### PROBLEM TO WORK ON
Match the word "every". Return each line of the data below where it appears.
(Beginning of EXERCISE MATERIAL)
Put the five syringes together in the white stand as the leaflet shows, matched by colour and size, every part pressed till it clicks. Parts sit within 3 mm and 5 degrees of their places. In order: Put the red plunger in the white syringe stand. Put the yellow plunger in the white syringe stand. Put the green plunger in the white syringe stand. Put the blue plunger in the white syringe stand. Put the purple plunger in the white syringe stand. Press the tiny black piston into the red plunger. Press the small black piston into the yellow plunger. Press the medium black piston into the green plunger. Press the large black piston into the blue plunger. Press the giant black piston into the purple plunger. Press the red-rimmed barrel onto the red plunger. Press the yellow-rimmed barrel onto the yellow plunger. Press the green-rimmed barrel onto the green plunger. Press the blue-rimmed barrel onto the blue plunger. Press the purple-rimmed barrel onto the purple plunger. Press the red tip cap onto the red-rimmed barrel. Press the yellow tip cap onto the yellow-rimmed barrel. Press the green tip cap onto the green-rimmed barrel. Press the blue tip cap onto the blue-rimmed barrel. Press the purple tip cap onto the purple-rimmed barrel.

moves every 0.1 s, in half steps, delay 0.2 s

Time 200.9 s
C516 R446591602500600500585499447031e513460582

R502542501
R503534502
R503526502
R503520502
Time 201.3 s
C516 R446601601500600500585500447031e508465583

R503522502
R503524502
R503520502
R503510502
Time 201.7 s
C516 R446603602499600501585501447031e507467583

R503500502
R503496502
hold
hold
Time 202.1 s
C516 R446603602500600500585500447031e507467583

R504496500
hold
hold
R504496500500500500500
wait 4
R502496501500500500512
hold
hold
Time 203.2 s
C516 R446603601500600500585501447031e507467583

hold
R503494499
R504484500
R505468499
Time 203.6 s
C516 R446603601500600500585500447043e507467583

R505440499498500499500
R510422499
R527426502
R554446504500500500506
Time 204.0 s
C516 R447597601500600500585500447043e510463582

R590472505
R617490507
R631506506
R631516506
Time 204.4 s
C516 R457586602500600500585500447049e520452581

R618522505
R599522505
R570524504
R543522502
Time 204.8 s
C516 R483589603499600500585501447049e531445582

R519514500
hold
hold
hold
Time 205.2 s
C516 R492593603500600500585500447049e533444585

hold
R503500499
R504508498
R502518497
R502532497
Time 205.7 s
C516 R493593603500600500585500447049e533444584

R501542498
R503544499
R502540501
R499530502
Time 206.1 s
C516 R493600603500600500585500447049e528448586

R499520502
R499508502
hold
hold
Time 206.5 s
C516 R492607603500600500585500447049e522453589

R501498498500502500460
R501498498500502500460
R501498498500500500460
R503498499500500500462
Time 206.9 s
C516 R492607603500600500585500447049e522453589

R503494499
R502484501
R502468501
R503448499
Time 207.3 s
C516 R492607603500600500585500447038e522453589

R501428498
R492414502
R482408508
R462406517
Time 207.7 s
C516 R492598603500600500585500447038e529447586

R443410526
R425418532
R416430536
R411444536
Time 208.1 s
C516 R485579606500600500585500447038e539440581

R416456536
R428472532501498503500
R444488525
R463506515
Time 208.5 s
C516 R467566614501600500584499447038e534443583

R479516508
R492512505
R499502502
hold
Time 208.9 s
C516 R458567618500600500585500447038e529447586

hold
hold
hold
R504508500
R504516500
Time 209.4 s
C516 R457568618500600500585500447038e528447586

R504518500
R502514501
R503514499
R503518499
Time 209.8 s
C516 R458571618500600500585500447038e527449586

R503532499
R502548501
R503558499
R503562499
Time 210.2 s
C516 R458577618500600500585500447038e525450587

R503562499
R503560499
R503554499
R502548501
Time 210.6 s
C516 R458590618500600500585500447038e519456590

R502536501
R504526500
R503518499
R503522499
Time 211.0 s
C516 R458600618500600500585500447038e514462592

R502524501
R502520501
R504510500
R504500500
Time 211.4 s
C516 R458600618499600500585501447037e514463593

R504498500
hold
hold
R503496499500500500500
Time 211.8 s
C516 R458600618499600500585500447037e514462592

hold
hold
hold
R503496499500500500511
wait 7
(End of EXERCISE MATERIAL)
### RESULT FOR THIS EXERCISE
Put the five syringes together in the white stand as the leaflet shows, matched by colour and size, every part pressed till it clicks. Parts sit within 3 mm and 5 degrees of their places. In order: Put the red plunger in the white syringe stand. Put the yellow plunger in the white syringe stand. Put the green plunger in the white syringe stand. Put the blue plunger in the white syringe stand. Put the purple plunger in the white syringe stand. Press the tiny black piston into the red plunger. Press the small black piston into the yellow plunger. Press the medium black piston into the green plunger. Press the large black piston into the blue plunger. Press the giant black piston into the purple plunger. Press the red-rimmed barrel onto the red plunger. Press the yellow-rimmed barrel onto the yellow plunger. Press the green-rimmed barrel onto the green plunger. Press the blue-rimmed barrel onto the blue plunger. Press the purple-rimmed barrel onto the purple plunger. Press the red tip cap onto the red-rimmed barrel. Press the yellow tip cap onto the yellow-rimmed barrel. Press the green tip cap onto the green-rimmed barrel. Press the blue tip cap onto the blue-rimmed barrel. Press the purple tip cap onto the purple-rimmed barrel.
moves every 0.1 s, in half steps, delay 0.2 s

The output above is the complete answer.